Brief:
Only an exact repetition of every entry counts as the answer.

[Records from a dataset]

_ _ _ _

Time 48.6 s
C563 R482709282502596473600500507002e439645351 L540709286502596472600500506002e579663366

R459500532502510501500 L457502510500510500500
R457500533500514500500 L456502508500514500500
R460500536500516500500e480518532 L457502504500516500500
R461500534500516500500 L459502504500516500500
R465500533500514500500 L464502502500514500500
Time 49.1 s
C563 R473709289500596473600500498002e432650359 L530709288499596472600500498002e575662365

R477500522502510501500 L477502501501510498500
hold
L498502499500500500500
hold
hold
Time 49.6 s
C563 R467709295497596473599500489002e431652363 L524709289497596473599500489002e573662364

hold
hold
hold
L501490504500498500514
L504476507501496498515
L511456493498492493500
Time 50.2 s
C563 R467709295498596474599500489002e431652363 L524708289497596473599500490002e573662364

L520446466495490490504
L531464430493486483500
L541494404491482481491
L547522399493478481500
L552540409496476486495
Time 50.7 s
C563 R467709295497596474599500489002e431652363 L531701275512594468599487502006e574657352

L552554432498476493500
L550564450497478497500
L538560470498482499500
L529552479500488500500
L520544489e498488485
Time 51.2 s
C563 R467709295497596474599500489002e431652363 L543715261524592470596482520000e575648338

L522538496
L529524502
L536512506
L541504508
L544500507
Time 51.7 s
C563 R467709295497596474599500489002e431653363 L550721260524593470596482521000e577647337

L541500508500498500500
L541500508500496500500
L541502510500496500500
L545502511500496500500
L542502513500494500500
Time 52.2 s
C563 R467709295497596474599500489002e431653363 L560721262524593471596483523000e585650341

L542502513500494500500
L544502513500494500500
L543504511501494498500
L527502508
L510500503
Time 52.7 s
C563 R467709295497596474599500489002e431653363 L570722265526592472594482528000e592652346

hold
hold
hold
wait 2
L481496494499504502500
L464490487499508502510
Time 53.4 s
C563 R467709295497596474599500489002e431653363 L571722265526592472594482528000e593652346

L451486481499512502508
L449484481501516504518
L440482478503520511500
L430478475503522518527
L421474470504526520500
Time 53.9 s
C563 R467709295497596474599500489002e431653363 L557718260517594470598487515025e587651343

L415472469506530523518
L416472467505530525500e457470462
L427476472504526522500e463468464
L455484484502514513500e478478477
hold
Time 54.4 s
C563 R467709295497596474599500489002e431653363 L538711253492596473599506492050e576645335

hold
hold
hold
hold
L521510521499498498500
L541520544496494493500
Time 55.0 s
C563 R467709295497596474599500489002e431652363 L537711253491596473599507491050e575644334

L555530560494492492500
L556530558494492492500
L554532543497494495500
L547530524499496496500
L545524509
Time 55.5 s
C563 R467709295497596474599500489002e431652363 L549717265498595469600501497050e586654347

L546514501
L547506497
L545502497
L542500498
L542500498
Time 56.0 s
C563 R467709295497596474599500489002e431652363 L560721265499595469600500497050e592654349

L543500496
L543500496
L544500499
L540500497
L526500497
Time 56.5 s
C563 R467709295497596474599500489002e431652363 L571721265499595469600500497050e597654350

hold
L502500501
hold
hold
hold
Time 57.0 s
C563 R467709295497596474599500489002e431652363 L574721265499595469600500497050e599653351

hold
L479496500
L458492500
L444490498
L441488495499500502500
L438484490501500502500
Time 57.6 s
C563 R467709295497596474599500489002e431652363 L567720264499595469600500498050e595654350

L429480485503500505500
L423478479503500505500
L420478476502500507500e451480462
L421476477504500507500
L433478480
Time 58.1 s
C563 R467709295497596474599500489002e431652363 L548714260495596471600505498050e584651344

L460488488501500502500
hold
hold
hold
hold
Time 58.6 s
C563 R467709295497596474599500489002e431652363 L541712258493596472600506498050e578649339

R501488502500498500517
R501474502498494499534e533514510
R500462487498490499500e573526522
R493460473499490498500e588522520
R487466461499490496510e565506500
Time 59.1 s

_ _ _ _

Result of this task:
Time 48.6 s
C563 R482709282502596473600500507002e439645351 L540709286502596472600500506002e579663366

R459500532502510501500 L457502510500510500500
R457500533500514500500 L456502508500514500500
R460500536500516500500e480518532 L457502504500516500500
R461500534500516500500 L459502504500516500500
R465500533500514500500 L464502502500514500500
Time 49.1 s
C563 R473709289500596473600500498002e432650359 L530709288499596472600500498002e575662365

R477500522502510501500 L477502501501510498500
hold
L498502499500500500500
hold
hold
Time 49.6 s
C563 R467709295497596473599500489002e431652363 L524709289497596473599500489002e573662364

hold
hold
hold
L501490504500498500514
L504476507501496498515
L511456493498492493500
Time 50.2 s
C563 R467709295498596474599500489002e431652363 L524708289497596473599500490002e573662364

L520446466495490490504
L531464430493486483500
L541494404491482481491
L547522399493478481500
L552540409496476486495
Time 50.7 s
C563 R467709295497596474599500489002e431652363 L531701275512594468599487502006e574657352

L552554432498476493500
L550564450497478497500
L538560470498482499500
L529552479500488500500
L520544489e498488485
Time 51.2 s
C563 R467709295497596474599500489002e431652363 L543715261524592470596482520000e575648338

L522538496
L529524502
L536512506
L541504508
L544500507
Time 51.7 s
C563 R467709295497596474599500489002e431653363 L550721260524593470596482521000e577647337

L541500508500498500500
L541500508500496500500
L541502510500496500500
L545502511500496500500
L542502513500494500500
Time 52.2 s
C563 R467709295497596474599500489002e431653363 L560721262524593471596483523000e585650341

L542502513500494500500
L544502513500494500500
L543504511501494498500
L527502508
L510500503
Time 52.7 s
C563 R467709295497596474599500489002e431653363 L570722265526592472594482528000e592652346

hold
hold
hold
wait 2
L481496494499504502500
L464490487499508502510
Time 53.4 s
C563 R467709295497596474599500489002e431653363 L571722265526592472594482528000e593652346

L451486481499512502508
L449484481501516504518
L440482478503520511500
L430478475503522518527
L421474470504526520500
Time 53.9 s
C563 R467709295497596474599500489002e431653363 L557718260517594470598487515025e587651343

L415472469506530523518
L416472467505530525500e457470462
L427476472504526522500e463468464
L455484484502514513500e478478477
hold
Time 54.4 s
C563 R467709295497596474599500489002e431653363 L538711253492596473599506492050e576645335

hold
hold
hold
hold
L521510521499498498500
L541520544496494493500
Time 55.0 s
C563 R467709295497596474599500489002e431652363 L537711253491596473599507491050e575644334

L555530560494492492500
L556530558494492492500
L554532543497494495500
L547530524499496496500
L545524509
Time 55.5 s
C563 R467709295497596474599500489002e431652363 L549717265498595469600501497050e586654347

L546514501
L547506497
L545502497
L542500498
L542500498
Time 56.0 s
C563 R467709295497596474599500489002e431652363 L560721265499595469600500497050e592654349

L543500496
L543500496
L544500499
L540500497
L526500497
Time 56.5 s
C563 R467709295497596474599500489002e431652363 L571721265499595469600500497050e597654350

hold
L502500501
hold
hold
hold
Time 57.0 s
C563 R467709295497596474599500489002e431652363 L574721265499595469600500497050e599653351

hold
L479496500
L458492500
L444490498
L441488495499500502500
L438484490501500502500
Time 57.6 s
C563 R467709295497596474599500489002e431652363 L567720264499595469600500498050e595654350

L429480485503500505500
L423478479503500505500
L420478476502500507500e451480462
L421476477504500507500
L433478480
Time 58.1 s
C563 R467709295497596474599500489002e431652363 L548714260495596471600505498050e584651344

L460488488501500502500
hold
hold
hold
hold
Time 58.6 s
C563 R467709295497596474599500489002e431652363 L541712258493596472600506498050e578649339

R501488502500498500517
R501474502498494499534e533514510
R500462487498490499500e573526522
R493460473499490498500e588522520
R487466461499490496510e565506500
Time 59.1 s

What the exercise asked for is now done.